API Key Masker for Prompts

Scan prompts and messages for accidentally embedded API keys

Scans prompt text for common API key patterns (OpenAI, Anthropic, Google, AWS, Stripe, GitHub and more) and masks or flags them before you accidentally paste a secret into a chat, log, or screenshot. It runs free in your browser on Gera Tools, with nothing uploaded.

Last updated Source: Gera Tools

Which API key formats does it detect?

It recognises OpenAI (sk-, sk-proj-), Anthropic (sk-ant-), Google AI (AIza), AWS access keys (AKIA), Stripe (sk_live / pk_live), GitHub tokens (ghp_, github_pat_), Slack (xox), and generic high-entropy bearer tokens. Patterns are based on each provider's published prefix conventions.

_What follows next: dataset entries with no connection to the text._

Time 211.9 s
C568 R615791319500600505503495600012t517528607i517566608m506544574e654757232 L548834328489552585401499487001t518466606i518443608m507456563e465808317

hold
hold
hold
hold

API key masker for prompts

It is dangerously easy to paste a snippet of code or a config block into a chat window or a public log and ship a live API key along with it. This tool scans text for the prefix patterns that real provider keys use — OpenAI, Anthropic, Google, AWS, Stripe, GitHub and more — and produces a masked copy you can safely share. Everything runs locally so the secret never leaves your machine.

How it works

The scanner applies a set of regular expressions, each tied to a known key format. Provider keys are easy to match precisely because vendors publish their prefixes: OpenAI keys start with sk-, Anthropic with sk-ant-, AWS access keys with AKIA, Stripe live keys with sk_live_, and so on. A final lower-confidence rule catches long high-entropy strings that look like bearer tokens even without a known prefix. Every match is reported with its provider label and confidence, and the masked output replaces each key with a redacted form that keeps just the first and last few characters.

What masked output looks like

For a key like sk-ant-api03-a1b2c3d4…xy99, the masked form becomes:

sk-a████████████████████████████xy99

The first four and last four characters are preserved for traceability — so you can confirm “yes, that was the key ending in xy99 that I retired last week” — without exposing the working key material.

Common scenarios where this prevents leaks

Sharing a debugging session. You paste a failing curl command into a chat with a colleague — and the Authorization: Bearer sk-ant-... header is in there. Running it through the masker first replaces the key before you send.

Public issue reports. Filing a GitHub issue with a stack trace that includes environment variable dumps is a classic leak vector. The masker catches any key patterns that snuck into the trace.

Documentation and tutorials. Copying a working example from your own environment into a public README or blog post may include the actual key you were testing with. Always run example code through the masker before publishing.

Screenshots and screenshares. The masker handles text — for screenshots, blur or redact manually before sharing. A tool that prevents paste-based leaks is a complement to, not a replacement for, visual redaction.

Tips and notes

  • Use it as a pre-send gate. Run any code block or log through it before pasting into a chatbot, issue tracker, or screenshot.
  • Trust the prefix matches most. A sk-ant- or AKIA hit is almost certainly a real key; a generic entropy hit may just be a hash or UUID — judge each one.
  • Masking is not rotation. If a key already reached an untrusted system, revoke and replace it immediately. This tool prevents the next leak; it cannot undo a past one.
  • Nothing is stored. Refreshing the page clears everything; no history is kept, by design.